When the case was rejected by the High Court, the comments by the judge, Justice Russell, attracted additional publicity as she said that the mother had used offensive and homophobic language concerning the father and his partner, suggesting ‘they have an open relationship, what gay people call it, have sex in groups’.

Having heard all of the evidence, Justice Russell concluded that while removing a young child from her mother is a difficult decision and is one which she said she made with regret, it was clear that it was the father rather than the mother who was best able to meet the baby’s needs.

The father and his partner must be relieved at the outcome to the case, but they will have suffered appalling stress, as well as significant legal fees, in seeking to secure a role in this little girl’s life that they thought had been agreed before conception.
Unfortunately, the legal framework for surrogacy arrangements differs from country to country, and it is crucial that anyone considering a surrogacy arrangement takes specialist legal advice both in the country where the surrogate mother lives and in the country in which it is proposed that the child will live.

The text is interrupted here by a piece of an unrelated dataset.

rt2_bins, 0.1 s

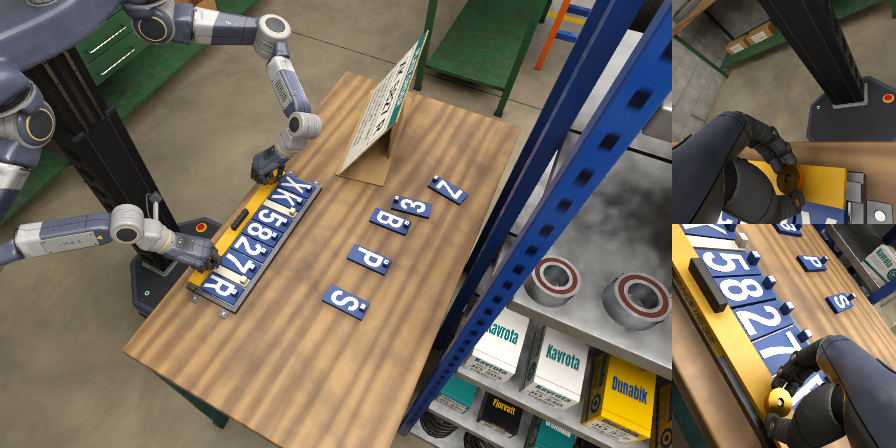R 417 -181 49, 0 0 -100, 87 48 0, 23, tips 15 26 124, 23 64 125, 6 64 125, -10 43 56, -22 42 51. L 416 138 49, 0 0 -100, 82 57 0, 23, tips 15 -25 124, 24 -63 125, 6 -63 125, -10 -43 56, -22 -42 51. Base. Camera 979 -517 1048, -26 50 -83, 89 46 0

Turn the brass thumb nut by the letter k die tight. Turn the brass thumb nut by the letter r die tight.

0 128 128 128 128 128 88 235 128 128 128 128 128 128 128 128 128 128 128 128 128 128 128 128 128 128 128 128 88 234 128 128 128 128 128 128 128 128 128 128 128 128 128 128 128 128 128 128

In this case, the father could have tried to avoid litigation by securing a written agreement from the mother at the outset, setting out the terms of the arrangement and providing a very clear legal framework, including confirmation of where the child is to live. This would ensure that, following the birth, the surrogate mother would have already provided the necessary written consent to enable a parental order to be obtained – which grants legal parenthood and parental responsibility.

Under UK law, until such an order is made, it doesn’t matter whether the surrogate mother is the biological mother or not, she (and potentially her husband if she is married), will be treated as the legal parent until a court order is secured.

If the biological father had secured a written agreement, then six weeks after the birth the surrogate mother would once again have been asked to confirm her consent, and at that point he and his partner could have made application to the court for a parental order. In the UK a father in this position is still vulnerable to the surrogate mother withholding her consent, which is why many couples enter into surrogacy agreements in other jurisdictions – for example California, where there is better protection.

The background to the case and the poor conduct of the mother as described in the judgment suggests that she would never have agreed to sign a consent document, and in all likelihood the father and his partner would have needed to find an alternative surrogate. At least in those circumstances, the heartache surrounding this little girl’s first 12 months of life would have been avoided.

It is recommended that any gay couples who are looking into surrogacy should seek legal advice.